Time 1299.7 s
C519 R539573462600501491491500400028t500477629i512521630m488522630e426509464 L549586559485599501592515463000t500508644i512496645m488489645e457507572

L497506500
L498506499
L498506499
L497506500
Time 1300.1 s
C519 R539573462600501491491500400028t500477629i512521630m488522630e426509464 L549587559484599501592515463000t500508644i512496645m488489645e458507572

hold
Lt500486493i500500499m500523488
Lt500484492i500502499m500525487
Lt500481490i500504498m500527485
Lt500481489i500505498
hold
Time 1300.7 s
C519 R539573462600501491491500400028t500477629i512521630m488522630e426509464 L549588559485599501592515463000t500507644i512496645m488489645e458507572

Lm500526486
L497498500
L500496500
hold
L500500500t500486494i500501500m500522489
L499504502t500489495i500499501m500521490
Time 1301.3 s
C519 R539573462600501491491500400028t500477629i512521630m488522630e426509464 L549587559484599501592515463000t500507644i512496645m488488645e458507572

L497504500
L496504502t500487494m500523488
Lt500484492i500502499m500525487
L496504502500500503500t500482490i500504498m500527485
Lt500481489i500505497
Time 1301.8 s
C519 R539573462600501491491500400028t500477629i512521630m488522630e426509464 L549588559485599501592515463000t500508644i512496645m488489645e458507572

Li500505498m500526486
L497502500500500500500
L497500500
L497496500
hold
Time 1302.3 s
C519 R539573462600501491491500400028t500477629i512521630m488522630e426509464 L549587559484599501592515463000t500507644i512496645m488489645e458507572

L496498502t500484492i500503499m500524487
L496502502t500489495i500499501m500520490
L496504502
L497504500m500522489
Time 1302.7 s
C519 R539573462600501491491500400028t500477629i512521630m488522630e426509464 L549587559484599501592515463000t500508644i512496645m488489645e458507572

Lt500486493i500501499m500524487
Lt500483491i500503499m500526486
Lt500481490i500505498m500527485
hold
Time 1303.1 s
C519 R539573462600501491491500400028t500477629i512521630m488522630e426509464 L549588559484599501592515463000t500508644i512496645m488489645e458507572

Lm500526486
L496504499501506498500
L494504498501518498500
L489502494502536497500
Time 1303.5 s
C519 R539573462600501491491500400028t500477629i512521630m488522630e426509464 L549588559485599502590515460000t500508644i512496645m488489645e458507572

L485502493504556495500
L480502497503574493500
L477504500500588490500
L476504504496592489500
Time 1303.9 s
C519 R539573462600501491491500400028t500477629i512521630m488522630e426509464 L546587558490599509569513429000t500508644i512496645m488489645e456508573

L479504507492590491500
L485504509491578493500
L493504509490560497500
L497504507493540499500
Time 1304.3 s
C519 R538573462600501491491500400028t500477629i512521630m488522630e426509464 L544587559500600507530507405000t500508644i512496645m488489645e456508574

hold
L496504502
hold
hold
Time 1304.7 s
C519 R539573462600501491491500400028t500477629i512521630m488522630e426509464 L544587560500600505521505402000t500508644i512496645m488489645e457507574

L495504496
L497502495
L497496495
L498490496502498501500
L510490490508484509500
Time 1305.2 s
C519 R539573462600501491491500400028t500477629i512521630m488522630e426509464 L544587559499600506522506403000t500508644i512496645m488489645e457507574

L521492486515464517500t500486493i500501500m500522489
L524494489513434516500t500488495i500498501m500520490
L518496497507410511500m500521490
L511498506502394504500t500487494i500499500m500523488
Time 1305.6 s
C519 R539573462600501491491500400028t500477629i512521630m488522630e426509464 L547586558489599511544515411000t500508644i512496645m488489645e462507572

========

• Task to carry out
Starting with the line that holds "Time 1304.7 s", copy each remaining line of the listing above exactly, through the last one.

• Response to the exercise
Time 1304.7 s
C519 R539573462600501491491500400028t500477629i512521630m488522630e426509464 L544587560500600505521505402000t500508644i512496645m488489645e457507574

L495504496
L497502495
L497496495
L498490496502498501500
L510490490508484509500
Time 1305.2 s
C519 R539573462600501491491500400028t500477629i512521630m488522630e426509464 L544587559499600506522506403000t500508644i512496645m488489645e457507574

L521492486515464517500t500486493i500501500m500522489
L524494489513434516500t500488495i500498501m500520490
L518496497507410511500m500521490
L511498506502394504500t500487494i500499500m500523488
Time 1305.6 s
C519 R539573462600501491491500400028t500477629i512521630m488522630e426509464 L547586558489599511544515411000t500508644i512496645m488489645e462507572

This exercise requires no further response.